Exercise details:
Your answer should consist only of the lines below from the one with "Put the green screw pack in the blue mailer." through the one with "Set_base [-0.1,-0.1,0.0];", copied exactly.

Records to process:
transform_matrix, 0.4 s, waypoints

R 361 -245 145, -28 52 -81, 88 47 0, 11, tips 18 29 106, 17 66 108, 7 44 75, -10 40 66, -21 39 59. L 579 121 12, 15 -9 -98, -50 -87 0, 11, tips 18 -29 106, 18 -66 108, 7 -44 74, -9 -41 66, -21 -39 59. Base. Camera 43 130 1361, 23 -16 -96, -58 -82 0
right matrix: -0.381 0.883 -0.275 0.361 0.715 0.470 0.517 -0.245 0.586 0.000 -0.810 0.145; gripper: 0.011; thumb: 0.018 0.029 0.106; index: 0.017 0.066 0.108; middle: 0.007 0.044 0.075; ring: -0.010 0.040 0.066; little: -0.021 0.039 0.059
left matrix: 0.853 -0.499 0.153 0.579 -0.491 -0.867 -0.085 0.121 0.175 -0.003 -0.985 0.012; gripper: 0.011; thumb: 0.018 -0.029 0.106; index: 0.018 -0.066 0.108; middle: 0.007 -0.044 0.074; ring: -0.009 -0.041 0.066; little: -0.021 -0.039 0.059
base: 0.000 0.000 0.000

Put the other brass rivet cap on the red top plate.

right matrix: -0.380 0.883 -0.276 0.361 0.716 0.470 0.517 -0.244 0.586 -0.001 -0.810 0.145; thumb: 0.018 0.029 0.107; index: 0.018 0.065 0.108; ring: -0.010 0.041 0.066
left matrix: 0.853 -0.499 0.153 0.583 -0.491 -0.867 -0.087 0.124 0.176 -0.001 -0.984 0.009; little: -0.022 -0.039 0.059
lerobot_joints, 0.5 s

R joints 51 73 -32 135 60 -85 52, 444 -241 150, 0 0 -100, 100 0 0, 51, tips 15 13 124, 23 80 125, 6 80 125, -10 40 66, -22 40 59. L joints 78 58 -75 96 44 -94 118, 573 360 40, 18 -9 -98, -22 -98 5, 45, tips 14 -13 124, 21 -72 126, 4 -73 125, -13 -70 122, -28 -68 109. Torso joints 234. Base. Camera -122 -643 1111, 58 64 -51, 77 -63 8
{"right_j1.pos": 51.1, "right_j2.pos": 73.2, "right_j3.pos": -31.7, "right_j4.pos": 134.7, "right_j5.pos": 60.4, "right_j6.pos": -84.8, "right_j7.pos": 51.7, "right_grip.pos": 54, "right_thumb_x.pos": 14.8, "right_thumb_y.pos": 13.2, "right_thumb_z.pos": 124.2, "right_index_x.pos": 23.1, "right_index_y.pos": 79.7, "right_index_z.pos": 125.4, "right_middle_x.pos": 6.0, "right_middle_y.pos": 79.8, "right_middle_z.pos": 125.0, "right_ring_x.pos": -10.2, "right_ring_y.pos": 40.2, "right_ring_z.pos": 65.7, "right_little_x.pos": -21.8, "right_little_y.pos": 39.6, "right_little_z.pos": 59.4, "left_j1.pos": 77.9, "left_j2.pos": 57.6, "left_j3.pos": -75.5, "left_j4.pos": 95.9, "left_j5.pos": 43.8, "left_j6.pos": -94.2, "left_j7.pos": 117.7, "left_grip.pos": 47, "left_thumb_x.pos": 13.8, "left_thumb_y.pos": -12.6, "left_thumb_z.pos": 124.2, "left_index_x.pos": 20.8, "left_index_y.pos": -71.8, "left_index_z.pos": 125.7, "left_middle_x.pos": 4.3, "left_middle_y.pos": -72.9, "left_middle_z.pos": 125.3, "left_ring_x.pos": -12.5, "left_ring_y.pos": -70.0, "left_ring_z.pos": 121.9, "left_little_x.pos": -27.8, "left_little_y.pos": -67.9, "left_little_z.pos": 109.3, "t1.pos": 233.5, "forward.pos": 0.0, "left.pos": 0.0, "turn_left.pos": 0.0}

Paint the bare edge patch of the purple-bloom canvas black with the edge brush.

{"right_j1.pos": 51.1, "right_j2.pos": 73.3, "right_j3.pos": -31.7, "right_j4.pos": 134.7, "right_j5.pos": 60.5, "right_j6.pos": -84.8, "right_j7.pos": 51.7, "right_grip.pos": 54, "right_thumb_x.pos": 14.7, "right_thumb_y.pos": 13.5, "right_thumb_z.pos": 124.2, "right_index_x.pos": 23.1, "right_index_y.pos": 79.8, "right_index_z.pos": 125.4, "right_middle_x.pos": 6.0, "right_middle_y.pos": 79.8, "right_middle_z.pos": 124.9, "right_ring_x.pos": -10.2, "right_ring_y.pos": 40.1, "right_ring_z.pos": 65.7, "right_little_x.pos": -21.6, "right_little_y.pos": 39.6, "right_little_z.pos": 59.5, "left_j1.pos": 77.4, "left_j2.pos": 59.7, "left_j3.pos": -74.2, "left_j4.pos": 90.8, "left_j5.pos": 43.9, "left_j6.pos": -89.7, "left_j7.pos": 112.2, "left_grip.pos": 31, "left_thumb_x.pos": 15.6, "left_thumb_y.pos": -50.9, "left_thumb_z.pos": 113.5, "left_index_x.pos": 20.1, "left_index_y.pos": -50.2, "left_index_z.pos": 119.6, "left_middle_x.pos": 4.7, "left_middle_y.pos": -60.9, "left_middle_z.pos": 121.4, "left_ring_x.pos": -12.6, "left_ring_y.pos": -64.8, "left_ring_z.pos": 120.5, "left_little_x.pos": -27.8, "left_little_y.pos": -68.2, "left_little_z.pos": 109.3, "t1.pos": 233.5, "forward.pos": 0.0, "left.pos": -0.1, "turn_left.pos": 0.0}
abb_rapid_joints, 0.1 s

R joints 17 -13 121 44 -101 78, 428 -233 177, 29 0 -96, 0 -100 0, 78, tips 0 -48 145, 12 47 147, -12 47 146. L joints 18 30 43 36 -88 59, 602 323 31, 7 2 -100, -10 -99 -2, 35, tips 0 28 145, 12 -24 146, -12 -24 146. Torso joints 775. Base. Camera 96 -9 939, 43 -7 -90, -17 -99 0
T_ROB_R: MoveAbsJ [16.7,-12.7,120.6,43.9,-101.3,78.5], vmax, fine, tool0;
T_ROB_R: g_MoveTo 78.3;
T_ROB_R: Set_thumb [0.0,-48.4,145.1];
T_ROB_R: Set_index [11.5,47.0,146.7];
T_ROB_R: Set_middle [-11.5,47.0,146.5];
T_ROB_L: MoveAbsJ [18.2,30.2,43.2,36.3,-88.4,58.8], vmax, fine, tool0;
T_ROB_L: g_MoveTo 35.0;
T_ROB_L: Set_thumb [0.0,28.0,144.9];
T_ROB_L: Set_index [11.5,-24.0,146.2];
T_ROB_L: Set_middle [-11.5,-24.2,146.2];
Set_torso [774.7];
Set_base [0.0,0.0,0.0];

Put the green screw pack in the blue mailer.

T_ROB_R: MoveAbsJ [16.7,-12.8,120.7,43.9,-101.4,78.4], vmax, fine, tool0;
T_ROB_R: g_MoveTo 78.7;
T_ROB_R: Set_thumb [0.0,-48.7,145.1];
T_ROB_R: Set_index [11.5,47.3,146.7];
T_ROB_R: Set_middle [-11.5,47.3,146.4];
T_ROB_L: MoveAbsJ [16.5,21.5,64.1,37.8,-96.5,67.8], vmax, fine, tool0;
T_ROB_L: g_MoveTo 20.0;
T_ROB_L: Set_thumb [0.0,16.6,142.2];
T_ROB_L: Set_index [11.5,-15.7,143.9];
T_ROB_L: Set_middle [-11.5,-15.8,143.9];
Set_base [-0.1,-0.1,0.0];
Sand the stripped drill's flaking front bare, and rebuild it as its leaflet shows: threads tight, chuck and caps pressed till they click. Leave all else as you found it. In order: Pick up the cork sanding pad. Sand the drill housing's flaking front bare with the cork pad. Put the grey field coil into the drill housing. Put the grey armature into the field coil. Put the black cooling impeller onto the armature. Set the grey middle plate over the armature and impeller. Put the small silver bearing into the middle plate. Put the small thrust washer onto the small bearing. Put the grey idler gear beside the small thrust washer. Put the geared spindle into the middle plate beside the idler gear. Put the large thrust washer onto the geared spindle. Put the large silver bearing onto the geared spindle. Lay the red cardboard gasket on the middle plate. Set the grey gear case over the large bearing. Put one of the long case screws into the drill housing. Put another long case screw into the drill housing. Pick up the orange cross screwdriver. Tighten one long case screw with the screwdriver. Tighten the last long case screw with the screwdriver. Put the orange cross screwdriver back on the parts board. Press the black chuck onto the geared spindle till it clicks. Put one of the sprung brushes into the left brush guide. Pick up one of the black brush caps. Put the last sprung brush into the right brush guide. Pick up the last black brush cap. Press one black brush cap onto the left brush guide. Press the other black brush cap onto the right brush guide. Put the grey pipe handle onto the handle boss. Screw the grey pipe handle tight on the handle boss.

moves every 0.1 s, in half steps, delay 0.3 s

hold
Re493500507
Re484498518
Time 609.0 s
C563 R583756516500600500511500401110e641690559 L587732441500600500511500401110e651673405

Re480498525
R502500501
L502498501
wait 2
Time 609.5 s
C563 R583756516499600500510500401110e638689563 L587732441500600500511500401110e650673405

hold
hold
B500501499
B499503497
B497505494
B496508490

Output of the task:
Put the green screw pack in the blue mailer.

T_ROB_R: MoveAbsJ [16.7,-12.8,120.7,43.9,-101.4,78.4], vmax, fine, tool0;
T_ROB_R: g_MoveTo 78.7;
T_ROB_R: Set_thumb [0.0,-48.7,145.1];
T_ROB_R: Set_index [11.5,47.3,146.7];
T_ROB_R: Set_middle [-11.5,47.3,146.4];
T_ROB_L: MoveAbsJ [16.5,21.5,64.1,37.8,-96.5,67.8], vmax, fine, tool0;
T_ROB_L: g_MoveTo 20.0;
T_ROB_L: Set_thumb [0.0,16.6,142.2];
T_ROB_L: Set_index [11.5,-15.7,143.9];
T_ROB_L: Set_middle [-11.5,-15.8,143.9];
Set_base [-0.1,-0.1,0.0];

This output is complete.